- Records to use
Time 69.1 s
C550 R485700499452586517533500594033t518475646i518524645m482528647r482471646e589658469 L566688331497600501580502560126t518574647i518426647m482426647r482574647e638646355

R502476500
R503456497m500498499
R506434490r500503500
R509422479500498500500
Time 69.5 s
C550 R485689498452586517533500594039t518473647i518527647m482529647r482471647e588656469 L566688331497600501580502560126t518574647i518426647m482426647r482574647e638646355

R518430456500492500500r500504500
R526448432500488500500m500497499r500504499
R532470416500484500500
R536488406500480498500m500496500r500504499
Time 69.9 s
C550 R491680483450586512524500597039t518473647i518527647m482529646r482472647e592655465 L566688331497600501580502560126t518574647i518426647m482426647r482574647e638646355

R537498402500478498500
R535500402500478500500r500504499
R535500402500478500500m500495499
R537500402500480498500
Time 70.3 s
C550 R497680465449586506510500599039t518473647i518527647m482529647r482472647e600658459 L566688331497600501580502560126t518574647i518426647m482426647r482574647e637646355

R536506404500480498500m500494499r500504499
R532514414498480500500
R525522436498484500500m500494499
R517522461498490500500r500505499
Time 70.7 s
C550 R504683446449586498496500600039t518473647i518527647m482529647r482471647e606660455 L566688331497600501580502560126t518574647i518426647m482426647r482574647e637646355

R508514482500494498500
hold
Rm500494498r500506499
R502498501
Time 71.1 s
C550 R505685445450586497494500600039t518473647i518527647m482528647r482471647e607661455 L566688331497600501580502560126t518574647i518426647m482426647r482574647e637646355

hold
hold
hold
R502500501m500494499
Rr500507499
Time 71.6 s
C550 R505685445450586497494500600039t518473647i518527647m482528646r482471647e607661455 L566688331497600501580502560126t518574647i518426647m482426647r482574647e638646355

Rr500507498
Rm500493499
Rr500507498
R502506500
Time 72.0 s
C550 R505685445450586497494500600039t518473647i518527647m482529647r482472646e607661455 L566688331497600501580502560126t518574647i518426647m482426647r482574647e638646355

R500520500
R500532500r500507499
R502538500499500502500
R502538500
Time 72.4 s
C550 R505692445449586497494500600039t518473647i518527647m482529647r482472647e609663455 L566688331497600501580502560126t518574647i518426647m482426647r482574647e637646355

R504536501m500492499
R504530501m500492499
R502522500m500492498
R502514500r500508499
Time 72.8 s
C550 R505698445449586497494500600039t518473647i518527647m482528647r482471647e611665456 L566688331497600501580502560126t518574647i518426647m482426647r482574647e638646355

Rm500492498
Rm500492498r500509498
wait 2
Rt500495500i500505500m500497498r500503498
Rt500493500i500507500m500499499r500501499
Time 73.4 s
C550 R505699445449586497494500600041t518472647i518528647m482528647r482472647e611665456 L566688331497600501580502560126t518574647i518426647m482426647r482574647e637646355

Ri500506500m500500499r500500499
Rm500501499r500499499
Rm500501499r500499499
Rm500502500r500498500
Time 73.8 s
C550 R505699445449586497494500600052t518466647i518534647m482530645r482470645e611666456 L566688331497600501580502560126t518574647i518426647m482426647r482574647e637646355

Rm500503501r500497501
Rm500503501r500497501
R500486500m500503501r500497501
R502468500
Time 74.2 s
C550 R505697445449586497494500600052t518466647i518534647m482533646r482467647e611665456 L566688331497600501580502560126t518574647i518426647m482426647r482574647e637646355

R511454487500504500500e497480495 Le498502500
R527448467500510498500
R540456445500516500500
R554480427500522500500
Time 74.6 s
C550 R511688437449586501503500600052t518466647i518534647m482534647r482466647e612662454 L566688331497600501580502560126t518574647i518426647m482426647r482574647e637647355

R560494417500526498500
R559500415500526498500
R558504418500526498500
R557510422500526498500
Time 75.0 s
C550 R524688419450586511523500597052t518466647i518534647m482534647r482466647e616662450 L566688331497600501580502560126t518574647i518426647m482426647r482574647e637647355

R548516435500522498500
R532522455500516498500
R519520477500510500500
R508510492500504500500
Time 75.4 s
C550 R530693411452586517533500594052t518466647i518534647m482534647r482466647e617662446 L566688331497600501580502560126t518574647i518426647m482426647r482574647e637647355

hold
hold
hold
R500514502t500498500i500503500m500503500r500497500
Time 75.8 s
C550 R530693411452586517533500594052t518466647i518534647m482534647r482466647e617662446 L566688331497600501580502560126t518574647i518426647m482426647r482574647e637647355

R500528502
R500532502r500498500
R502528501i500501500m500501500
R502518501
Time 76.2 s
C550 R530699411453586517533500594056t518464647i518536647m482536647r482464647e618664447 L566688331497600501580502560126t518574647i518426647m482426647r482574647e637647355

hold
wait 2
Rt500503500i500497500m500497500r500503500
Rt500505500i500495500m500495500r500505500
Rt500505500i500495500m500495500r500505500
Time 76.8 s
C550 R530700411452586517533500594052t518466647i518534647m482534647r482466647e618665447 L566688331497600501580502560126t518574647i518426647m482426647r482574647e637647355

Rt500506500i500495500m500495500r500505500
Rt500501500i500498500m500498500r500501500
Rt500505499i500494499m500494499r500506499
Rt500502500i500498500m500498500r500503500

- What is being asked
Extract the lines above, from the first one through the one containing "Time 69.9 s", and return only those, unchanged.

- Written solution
Time 69.1 s
C550 R485700499452586517533500594033t518475646i518524645m482528647r482471646e589658469 L566688331497600501580502560126t518574647i518426647m482426647r482574647e638646355

R502476500
R503456497m500498499
R506434490r500503500
R509422479500498500500
Time 69.5 s
C550 R485689498452586517533500594039t518473647i518527647m482529647r482471647e588656469 L566688331497600501580502560126t518574647i518426647m482426647r482574647e638646355

R518430456500492500500r500504500
R526448432500488500500m500497499r500504499
R532470416500484500500
R536488406500480498500m500496500r500504499
Time 69.9 s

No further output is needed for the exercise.